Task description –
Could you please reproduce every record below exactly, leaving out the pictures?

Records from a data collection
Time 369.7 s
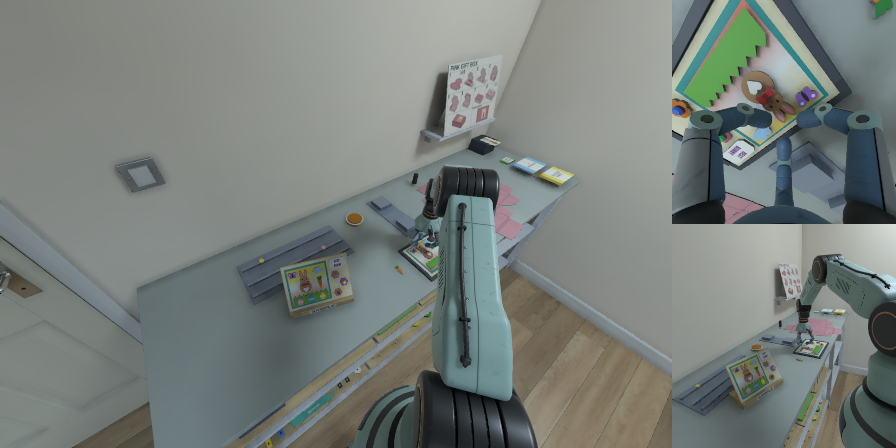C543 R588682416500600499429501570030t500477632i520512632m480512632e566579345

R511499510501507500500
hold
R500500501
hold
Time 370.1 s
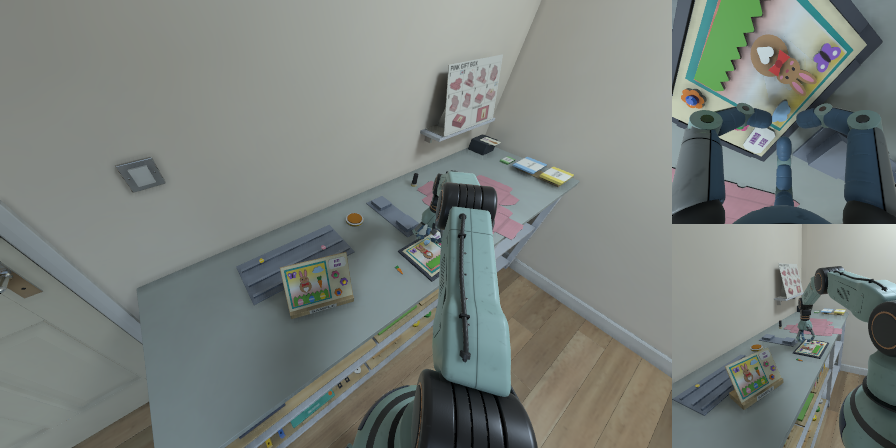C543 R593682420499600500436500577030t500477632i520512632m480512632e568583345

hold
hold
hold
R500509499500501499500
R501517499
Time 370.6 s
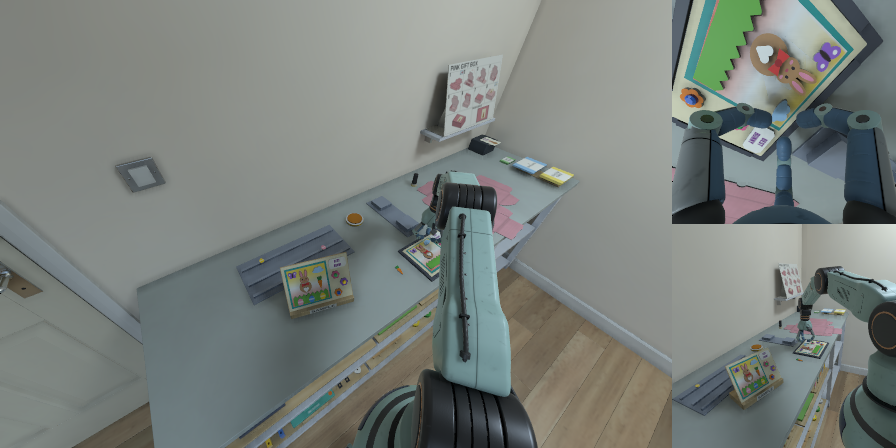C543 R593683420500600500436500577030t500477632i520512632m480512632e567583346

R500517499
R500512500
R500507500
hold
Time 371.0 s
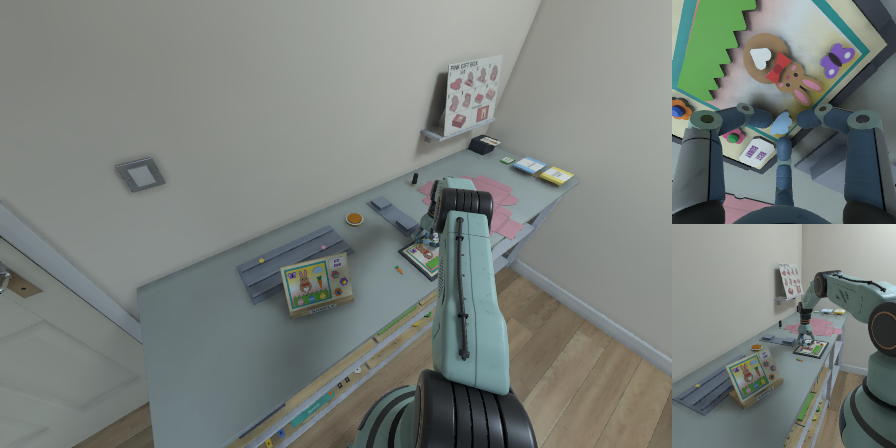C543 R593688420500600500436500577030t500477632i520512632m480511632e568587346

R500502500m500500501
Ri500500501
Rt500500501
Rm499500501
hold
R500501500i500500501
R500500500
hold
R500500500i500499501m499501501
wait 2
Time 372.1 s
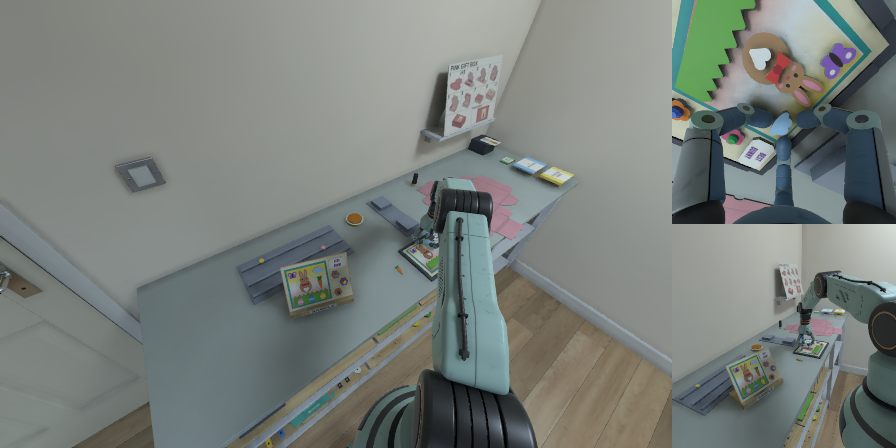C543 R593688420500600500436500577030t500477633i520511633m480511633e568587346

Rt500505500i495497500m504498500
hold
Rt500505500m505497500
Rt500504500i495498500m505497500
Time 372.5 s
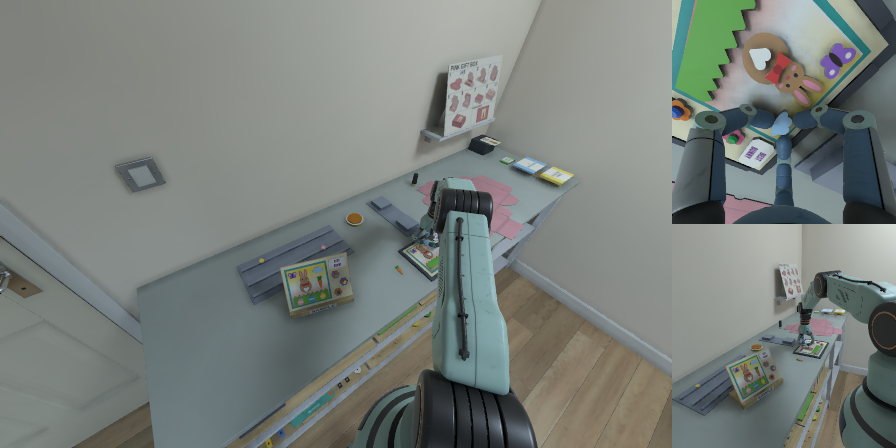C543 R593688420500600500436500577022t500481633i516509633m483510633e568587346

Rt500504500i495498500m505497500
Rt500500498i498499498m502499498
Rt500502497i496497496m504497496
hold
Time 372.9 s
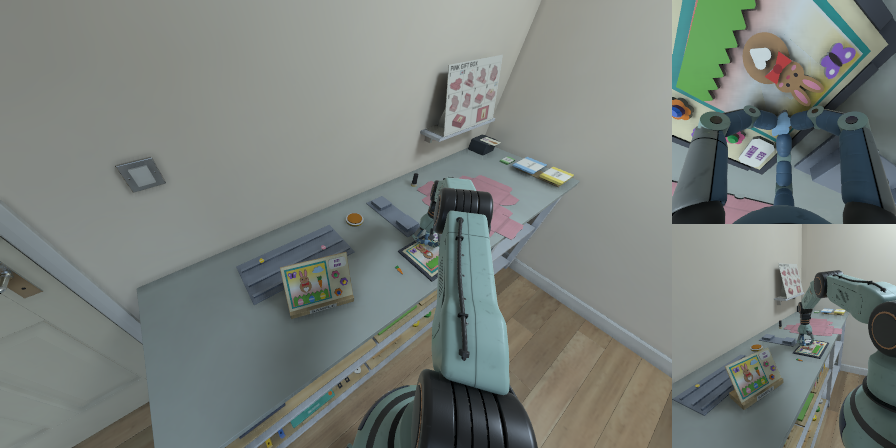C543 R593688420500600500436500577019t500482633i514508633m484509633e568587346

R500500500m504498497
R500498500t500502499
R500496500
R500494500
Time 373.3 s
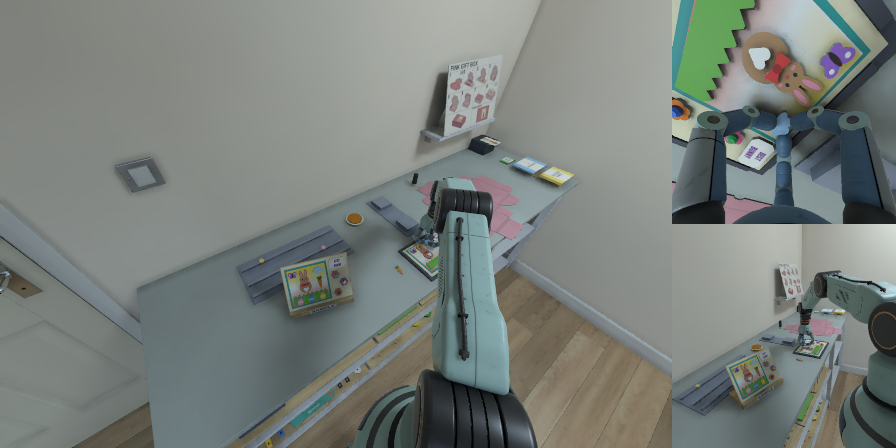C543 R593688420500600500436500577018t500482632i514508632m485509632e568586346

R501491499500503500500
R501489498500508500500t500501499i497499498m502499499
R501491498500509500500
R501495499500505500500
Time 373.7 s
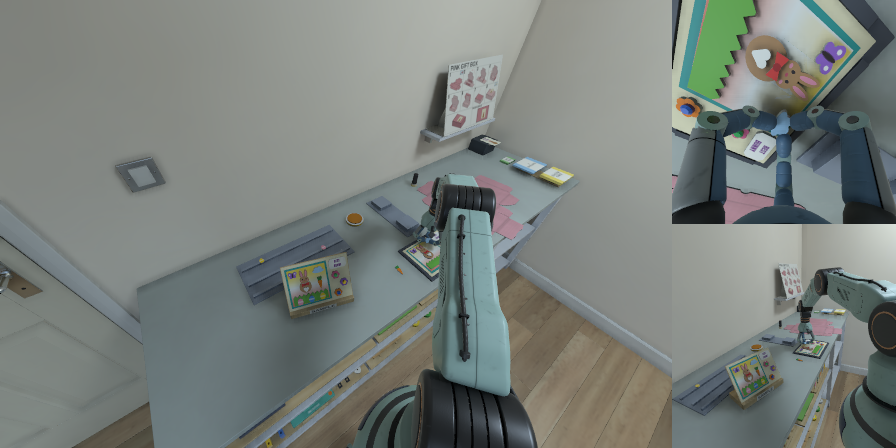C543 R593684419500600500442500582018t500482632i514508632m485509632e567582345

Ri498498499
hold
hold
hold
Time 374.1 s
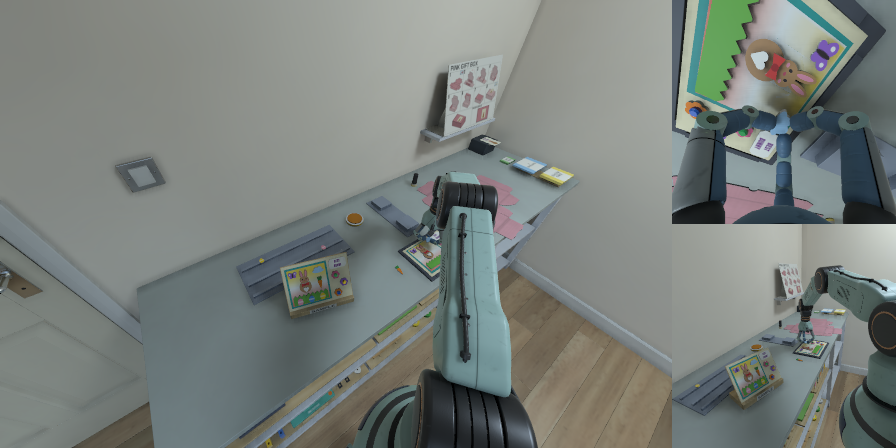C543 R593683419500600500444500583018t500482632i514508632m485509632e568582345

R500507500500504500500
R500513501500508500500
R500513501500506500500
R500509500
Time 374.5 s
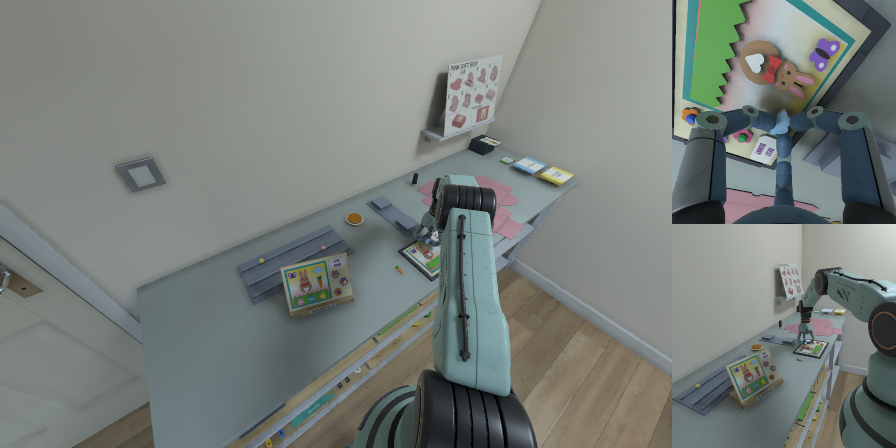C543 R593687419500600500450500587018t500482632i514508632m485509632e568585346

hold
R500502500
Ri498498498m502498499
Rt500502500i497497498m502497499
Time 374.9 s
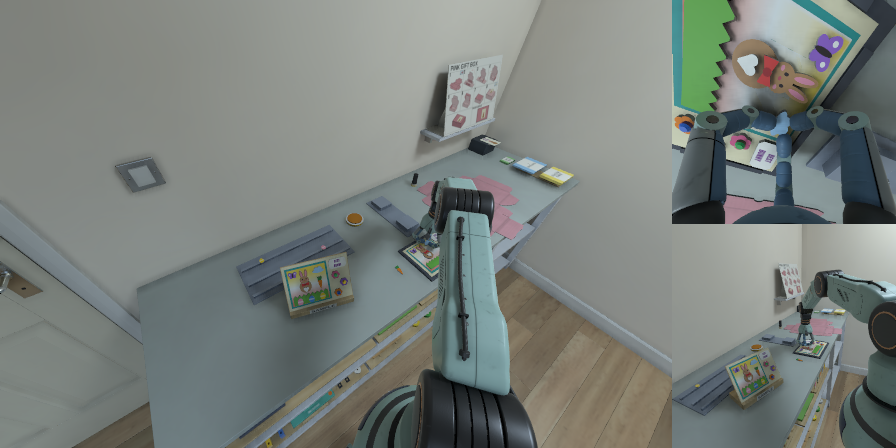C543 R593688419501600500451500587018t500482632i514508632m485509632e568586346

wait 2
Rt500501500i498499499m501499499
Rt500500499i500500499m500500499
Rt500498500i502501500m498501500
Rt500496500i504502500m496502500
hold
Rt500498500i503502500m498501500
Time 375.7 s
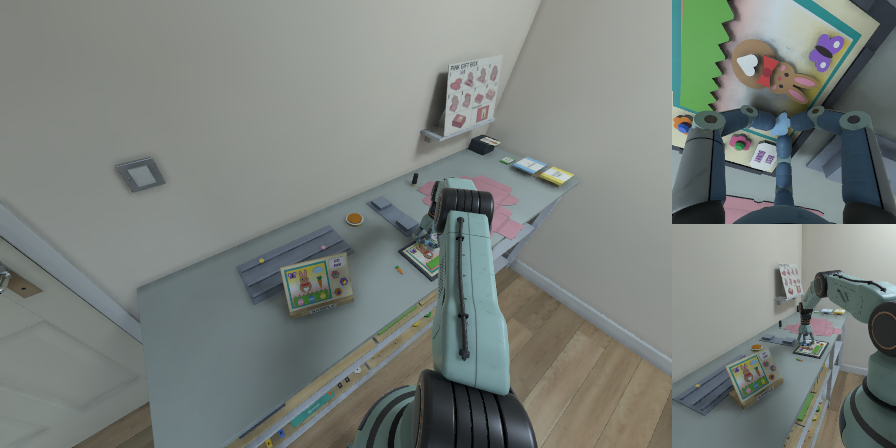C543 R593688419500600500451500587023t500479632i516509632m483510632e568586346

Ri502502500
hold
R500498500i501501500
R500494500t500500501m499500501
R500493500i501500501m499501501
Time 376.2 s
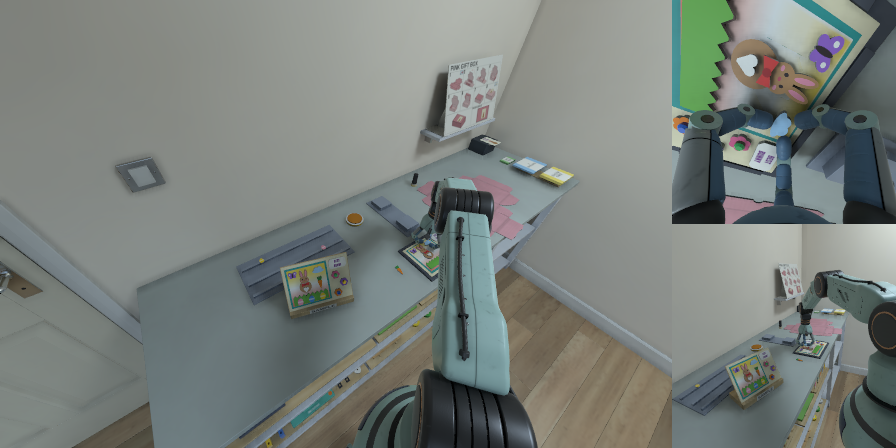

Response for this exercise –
Time 369.7 s
C543 R588682416500600499429501570030t500477632i520512632m480512632e566579345

R511499510501507500500
hold
R500500501
hold
Time 370.1 s
C543 R593682420499600500436500577030t500477632i520512632m480512632e568583345

hold
hold
hold
R500509499500501499500
R501517499
Time 370.6 s
C543 R593683420500600500436500577030t500477632i520512632m480512632e567583346

R500517499
R500512500
R500507500
hold
Time 371.0 s
C543 R593688420500600500436500577030t500477632i520512632m480511632e568587346

R500502500m500500501
Ri500500501
Rt500500501
Rm499500501
hold
R500501500i500500501
R500500500
hold
R500500500i500499501m499501501
wait 2
Time 372.1 s
C543 R593688420500600500436500577030t500477633i520511633m480511633e568587346

Rt500505500i495497500m504498500
hold
Rt500505500m505497500
Rt500504500i495498500m505497500
Time 372.5 s
C543 R593688420500600500436500577022t500481633i516509633m483510633e568587346

Rt500504500i495498500m505497500
Rt500500498i498499498m502499498
Rt500502497i496497496m504497496
hold
Time 372.9 s
C543 R593688420500600500436500577019t500482633i514508633m484509633e568587346

R500500500m504498497
R500498500t500502499
R500496500
R500494500
Time 373.3 s
C543 R593688420500600500436500577018t500482632i514508632m485509632e568586346

R501491499500503500500
R501489498500508500500t500501499i497499498m502499499
R501491498500509500500
R501495499500505500500
Time 373.7 s
C543 R593684419500600500442500582018t500482632i514508632m485509632e567582345

Ri498498499
hold
hold
hold
Time 374.1 s
C543 R593683419500600500444500583018t500482632i514508632m485509632e568582345

R500507500500504500500
R500513501500508500500
R500513501500506500500
R500509500
Time 374.5 s
C543 R593687419500600500450500587018t500482632i514508632m485509632e568585346

hold
R500502500
Ri498498498m502498499
Rt500502500i497497498m502497499
Time 374.9 s
C543 R593688419501600500451500587018t500482632i514508632m485509632e568586346

wait 2
Rt500501500i498499499m501499499
Rt500500499i500500499m500500499
Rt500498500i502501500m498501500
Rt500496500i504502500m496502500
hold
Rt500498500i503502500m498501500
Time 375.7 s
C543 R593688419500600500451500587023t500479632i516509632m483510632e568586346

Ri502502500
hold
R500498500i501501500
R500494500t500500501m499500501
R500493500i501500501m499501501
Time 376.2 s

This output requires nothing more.